Nachdem die Linken ein paar Durchbruchsversuche starteten und das Ergebnis immer wieder nur Festnahmen waren, betrat „Sleipnir“ die Bühne. Wohl einer der besten deutschsprachigen Bands, die dieses Deutschland noch hat! Sie fesselten das Publikum mit ihren Hits wie „Wir geben niemals auf“ oder „Rebellion“ und überzeugten restlos! Während ihres Auftrittes machte man doch eine überraschende Entdeckung: Ein Neger hatte sich wohl aufs Gelände verirrt und beäugelte die Veranstaltung in Ruhe. Als man ihn aufforderte auf die Bühne zu kommen, verließ der den Veranstaltungsort aber wieder sehr zügig. Auf diese Provokation der Polizei und der Behörden reagierte man damit, dass man einen Nationalisten auf die Antifa-Demo schicken wollte. Die Polizei lehnte dies aber ab, da man die Sicherheit nicht hätte gewährleisten können. Aha, interessant, vom Neger aber anscheinend wohl!? Nun, wer ist jetzt toleranter?
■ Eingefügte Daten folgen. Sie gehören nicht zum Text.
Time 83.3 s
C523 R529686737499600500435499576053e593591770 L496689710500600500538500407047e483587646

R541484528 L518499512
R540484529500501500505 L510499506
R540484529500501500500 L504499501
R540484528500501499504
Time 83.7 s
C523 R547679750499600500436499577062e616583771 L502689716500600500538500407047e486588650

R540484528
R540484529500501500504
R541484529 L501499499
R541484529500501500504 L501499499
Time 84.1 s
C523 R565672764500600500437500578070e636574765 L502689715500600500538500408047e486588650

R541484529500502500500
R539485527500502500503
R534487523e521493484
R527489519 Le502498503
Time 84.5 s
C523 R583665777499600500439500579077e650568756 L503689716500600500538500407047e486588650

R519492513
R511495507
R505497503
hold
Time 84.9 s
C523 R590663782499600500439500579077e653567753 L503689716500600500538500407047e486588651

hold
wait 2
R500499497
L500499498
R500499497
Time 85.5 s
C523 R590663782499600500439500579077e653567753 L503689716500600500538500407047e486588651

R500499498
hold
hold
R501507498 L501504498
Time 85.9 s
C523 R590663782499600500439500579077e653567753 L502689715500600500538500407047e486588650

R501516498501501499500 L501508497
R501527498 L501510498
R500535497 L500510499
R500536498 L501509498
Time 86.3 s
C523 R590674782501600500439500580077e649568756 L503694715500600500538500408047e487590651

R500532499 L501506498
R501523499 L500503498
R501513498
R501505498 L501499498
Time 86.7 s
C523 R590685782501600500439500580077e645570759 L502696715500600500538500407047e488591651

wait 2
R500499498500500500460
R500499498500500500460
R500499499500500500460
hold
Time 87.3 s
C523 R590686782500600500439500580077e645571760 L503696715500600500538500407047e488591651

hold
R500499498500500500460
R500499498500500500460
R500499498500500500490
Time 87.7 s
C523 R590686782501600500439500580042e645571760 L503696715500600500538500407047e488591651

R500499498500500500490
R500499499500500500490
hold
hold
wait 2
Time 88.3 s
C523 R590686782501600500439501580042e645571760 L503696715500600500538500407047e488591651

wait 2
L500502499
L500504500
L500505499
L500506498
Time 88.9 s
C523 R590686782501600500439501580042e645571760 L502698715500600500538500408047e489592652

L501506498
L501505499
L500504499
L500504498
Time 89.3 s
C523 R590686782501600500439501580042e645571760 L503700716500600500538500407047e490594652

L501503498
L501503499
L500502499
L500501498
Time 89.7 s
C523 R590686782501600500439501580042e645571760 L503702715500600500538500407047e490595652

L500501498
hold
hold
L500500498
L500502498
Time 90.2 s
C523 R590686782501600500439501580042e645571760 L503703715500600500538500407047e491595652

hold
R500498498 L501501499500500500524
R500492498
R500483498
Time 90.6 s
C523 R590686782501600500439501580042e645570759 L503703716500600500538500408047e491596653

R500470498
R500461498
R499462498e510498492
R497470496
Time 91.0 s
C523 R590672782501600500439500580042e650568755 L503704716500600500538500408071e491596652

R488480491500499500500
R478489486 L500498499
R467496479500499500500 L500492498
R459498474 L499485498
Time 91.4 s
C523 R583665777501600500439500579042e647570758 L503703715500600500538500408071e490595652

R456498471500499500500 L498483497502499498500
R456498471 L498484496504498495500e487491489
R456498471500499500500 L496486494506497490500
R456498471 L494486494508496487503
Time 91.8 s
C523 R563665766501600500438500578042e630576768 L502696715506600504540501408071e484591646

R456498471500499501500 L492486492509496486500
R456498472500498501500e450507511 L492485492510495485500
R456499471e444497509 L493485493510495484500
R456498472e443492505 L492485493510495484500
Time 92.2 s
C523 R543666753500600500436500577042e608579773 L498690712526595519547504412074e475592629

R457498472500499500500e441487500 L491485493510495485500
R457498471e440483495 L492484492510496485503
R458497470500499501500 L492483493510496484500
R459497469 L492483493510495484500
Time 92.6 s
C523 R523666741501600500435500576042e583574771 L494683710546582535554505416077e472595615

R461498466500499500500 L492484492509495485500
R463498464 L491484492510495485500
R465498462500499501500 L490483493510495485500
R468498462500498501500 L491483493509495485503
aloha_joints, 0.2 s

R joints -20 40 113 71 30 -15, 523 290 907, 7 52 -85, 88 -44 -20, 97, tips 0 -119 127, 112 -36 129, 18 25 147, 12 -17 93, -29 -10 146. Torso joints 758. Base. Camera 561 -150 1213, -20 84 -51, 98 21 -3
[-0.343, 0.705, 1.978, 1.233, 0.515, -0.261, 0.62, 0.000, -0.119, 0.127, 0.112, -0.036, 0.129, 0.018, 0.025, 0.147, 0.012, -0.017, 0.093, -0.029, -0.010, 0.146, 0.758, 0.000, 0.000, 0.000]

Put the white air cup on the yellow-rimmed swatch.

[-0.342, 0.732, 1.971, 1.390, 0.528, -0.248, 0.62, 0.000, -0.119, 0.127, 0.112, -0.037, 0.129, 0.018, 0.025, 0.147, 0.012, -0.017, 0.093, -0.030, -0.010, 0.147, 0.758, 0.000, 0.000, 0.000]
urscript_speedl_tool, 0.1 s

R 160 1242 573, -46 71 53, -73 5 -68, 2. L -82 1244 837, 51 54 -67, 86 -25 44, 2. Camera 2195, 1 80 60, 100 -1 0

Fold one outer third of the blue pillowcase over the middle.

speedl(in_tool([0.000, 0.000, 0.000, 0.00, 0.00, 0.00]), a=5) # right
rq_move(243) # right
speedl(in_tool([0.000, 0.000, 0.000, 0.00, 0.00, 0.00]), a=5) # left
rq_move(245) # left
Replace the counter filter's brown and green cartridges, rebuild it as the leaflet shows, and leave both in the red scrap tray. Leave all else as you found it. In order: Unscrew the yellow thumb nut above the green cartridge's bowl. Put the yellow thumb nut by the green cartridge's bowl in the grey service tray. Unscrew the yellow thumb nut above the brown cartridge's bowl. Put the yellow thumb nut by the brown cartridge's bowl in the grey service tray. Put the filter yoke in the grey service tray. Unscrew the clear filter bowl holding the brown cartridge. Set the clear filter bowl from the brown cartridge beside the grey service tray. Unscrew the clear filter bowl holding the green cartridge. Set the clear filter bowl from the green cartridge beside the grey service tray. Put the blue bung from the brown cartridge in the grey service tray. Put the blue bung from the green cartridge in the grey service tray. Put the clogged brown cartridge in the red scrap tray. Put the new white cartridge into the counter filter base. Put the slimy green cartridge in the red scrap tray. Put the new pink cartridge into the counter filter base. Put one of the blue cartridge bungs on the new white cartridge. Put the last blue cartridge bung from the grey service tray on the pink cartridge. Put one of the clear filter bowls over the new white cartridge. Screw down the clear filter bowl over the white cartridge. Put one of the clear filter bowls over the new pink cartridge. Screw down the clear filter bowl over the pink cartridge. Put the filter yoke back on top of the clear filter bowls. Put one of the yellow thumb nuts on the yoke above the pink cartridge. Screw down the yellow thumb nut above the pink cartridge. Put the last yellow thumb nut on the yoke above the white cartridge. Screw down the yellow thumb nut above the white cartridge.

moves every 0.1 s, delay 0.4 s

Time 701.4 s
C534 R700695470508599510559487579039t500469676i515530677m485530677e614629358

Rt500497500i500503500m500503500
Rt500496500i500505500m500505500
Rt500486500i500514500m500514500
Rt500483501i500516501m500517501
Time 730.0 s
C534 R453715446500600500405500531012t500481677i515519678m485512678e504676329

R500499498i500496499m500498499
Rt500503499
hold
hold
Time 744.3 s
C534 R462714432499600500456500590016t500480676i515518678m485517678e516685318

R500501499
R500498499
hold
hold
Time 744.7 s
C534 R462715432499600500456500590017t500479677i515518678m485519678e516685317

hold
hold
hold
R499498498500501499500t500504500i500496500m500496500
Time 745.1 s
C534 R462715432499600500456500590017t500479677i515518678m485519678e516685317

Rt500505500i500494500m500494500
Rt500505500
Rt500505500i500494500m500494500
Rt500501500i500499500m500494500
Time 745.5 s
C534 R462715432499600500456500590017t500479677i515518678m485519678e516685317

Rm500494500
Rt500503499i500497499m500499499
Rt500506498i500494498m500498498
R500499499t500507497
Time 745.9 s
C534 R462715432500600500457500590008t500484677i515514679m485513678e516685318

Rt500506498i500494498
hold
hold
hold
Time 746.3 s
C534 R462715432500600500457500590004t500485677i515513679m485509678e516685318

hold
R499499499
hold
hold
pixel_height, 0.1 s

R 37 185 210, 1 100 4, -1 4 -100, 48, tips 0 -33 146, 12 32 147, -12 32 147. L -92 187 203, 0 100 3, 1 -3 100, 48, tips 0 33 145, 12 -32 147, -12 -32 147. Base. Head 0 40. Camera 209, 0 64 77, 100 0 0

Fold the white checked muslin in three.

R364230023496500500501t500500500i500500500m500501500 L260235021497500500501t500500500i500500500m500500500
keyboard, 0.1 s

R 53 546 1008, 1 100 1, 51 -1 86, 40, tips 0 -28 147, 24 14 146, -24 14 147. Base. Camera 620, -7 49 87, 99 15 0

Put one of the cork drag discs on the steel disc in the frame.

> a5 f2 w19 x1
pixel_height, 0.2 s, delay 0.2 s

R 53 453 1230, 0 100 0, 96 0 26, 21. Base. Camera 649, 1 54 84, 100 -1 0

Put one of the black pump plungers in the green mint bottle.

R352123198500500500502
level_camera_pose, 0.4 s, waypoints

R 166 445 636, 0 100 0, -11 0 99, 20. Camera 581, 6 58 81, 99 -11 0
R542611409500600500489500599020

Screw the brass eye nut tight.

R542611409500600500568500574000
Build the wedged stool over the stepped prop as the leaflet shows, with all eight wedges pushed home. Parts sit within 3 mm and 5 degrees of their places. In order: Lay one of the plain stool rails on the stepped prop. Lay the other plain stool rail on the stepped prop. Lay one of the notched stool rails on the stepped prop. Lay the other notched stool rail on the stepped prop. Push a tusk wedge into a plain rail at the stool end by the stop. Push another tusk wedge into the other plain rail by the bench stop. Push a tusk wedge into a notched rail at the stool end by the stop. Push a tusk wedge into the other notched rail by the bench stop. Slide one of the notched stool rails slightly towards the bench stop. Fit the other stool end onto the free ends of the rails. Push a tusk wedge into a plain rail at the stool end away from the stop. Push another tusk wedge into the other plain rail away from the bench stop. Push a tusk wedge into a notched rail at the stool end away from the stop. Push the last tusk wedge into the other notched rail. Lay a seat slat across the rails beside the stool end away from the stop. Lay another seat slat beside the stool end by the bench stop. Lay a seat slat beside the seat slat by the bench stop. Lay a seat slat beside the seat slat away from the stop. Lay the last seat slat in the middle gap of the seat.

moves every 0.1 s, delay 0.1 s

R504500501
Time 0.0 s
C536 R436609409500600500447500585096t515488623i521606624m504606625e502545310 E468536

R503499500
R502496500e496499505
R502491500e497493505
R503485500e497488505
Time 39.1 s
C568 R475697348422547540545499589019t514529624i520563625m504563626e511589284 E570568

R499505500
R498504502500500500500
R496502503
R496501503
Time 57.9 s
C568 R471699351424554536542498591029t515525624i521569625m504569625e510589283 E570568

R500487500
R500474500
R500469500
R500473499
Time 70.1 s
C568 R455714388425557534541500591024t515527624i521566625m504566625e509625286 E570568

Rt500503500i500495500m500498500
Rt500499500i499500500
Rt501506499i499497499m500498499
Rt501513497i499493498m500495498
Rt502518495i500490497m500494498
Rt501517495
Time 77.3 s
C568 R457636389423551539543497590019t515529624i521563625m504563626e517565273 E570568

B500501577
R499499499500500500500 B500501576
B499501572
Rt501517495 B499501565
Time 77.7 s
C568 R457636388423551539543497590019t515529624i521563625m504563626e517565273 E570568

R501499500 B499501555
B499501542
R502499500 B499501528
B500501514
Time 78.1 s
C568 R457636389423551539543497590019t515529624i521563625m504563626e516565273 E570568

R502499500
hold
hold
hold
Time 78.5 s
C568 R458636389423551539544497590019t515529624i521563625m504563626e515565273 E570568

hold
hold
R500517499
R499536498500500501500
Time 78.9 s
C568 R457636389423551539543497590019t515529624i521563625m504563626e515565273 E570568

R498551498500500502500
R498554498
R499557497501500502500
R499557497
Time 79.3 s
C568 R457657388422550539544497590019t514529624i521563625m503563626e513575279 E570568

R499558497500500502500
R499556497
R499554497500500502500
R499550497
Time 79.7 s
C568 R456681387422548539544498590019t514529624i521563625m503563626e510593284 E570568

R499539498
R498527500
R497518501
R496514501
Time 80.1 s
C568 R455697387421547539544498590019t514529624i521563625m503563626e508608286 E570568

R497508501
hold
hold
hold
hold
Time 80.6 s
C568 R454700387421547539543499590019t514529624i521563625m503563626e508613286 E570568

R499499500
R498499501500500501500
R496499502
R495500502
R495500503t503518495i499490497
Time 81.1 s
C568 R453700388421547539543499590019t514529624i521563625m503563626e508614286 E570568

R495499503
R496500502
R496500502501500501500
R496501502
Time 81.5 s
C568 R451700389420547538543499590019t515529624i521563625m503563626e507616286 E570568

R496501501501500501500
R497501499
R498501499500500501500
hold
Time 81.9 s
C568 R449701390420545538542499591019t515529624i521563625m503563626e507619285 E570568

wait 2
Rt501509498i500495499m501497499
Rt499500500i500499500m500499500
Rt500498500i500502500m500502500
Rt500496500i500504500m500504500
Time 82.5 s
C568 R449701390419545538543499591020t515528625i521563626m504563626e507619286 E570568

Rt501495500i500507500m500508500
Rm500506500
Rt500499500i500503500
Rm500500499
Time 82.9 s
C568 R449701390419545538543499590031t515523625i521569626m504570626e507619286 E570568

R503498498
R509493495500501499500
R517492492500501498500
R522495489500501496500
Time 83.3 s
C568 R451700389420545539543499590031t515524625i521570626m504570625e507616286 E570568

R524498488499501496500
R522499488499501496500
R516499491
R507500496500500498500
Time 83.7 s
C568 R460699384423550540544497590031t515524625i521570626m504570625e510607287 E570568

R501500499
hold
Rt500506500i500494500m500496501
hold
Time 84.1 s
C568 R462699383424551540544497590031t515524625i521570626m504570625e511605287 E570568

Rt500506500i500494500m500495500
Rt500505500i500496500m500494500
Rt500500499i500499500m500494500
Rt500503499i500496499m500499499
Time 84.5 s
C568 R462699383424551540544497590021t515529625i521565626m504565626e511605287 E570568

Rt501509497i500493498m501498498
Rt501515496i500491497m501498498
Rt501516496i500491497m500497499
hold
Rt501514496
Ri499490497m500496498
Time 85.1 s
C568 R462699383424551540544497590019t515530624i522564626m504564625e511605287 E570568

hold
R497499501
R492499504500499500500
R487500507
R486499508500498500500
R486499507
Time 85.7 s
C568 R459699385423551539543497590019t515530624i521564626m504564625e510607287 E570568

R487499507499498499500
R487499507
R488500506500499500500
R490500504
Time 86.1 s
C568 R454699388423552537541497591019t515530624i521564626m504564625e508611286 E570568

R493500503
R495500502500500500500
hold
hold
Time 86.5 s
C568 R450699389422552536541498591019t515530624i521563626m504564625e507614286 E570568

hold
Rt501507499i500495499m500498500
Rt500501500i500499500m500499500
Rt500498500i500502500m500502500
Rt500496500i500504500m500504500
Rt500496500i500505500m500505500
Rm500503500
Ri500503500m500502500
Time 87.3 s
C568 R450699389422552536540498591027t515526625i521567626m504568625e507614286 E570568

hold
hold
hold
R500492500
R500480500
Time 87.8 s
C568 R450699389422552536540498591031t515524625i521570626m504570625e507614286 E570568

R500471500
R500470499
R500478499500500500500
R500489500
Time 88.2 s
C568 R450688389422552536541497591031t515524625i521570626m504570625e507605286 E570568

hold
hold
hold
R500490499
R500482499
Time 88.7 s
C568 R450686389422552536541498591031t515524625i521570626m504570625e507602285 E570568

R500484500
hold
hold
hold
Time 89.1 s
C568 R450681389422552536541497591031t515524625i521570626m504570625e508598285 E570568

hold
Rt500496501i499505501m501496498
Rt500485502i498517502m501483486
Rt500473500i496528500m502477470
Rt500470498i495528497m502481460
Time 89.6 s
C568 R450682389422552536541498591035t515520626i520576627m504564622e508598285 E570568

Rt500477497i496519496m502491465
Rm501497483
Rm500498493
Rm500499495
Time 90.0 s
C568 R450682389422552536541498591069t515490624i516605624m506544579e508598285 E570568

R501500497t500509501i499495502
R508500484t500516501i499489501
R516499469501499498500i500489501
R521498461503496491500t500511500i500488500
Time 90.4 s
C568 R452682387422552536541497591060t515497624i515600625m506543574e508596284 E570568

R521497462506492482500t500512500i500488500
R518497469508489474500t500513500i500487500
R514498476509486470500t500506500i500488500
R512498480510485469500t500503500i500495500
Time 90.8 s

Anschließend sprachen als Vertreter ihrer Nation der Russe Alexander Kamkin, der Grieche Nick Giohalas, Dan Erikson aus Schweden, Zvezvdomir Andronov aus Bulgarien, der Engländer Stephen Swinfen und als Vertreter der Schweizer Delegation sprach Andreas Meier. Alle hatten dabei ein Ziel:

FÜR EIN EUROPA DER VATERLÄNDER! EUROPA ERWACHE!

Zwischendurch spielte noch die Band „Brutal Attack“, die mit ihrem „rock against communism“ als 3. Band ebenfalls überzeugte.

Die Heimreise Richtung Aachen gestaltete sich problemlos und ohne „Angriffe“ linker Möchtegern „Anti-Faschisten“.